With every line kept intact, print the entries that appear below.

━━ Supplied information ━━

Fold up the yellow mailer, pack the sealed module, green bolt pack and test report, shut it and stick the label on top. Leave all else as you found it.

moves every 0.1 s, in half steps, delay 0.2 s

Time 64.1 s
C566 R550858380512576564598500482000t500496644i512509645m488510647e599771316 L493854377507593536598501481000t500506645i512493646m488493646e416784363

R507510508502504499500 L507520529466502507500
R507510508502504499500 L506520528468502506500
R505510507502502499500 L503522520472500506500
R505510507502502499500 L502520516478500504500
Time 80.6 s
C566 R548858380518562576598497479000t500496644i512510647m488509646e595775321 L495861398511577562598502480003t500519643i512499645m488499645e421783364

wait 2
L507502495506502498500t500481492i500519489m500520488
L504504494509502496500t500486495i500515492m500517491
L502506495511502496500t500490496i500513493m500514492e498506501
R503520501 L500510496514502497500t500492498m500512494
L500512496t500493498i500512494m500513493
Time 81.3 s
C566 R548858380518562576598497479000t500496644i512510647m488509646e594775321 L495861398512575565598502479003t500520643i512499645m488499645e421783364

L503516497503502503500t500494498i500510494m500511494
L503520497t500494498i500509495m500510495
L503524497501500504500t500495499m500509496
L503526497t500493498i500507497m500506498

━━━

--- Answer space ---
Fold up the yellow mailer, pack the sealed module, green bolt pack and test report, shut it and stick the label on top. Leave all else as you found it.

moves every 0.1 s, in half steps, delay 0.2 s

Time 64.1 s
C566 R550858380512576564598500482000t500496644i512509645m488510647e599771316 L493854377507593536598501481000t500506645i512493646m488493646e416784363

R507510508502504499500 L507520529466502507500
R507510508502504499500 L506520528468502506500
R505510507502502499500 L503522520472500506500
R505510507502502499500 L502520516478500504500
Time 80.6 s
C566 R548858380518562576598497479000t500496644i512510647m488509646e595775321 L495861398511577562598502480003t500519643i512499645m488499645e421783364

wait 2
L507502495506502498500t500481492i500519489m500520488
L504504494509502496500t500486495i500515492m500517491
L502506495511502496500t500490496i500513493m500514492e498506501
R503520501 L500510496514502497500t500492498m500512494
L500512496t500493498i500512494m500513493
Time 81.3 s
C566 R548858380518562576598497479000t500496644i512510647m488509646e594775321 L495861398512575565598502479003t500520643i512499645m488499645e421783364

L503516497503502503500t500494498i500510494m500511494
L503520497t500494498i500509495m500510495
L503524497501500504500t500495499m500509496
L503526497t500493498i500507497m500506498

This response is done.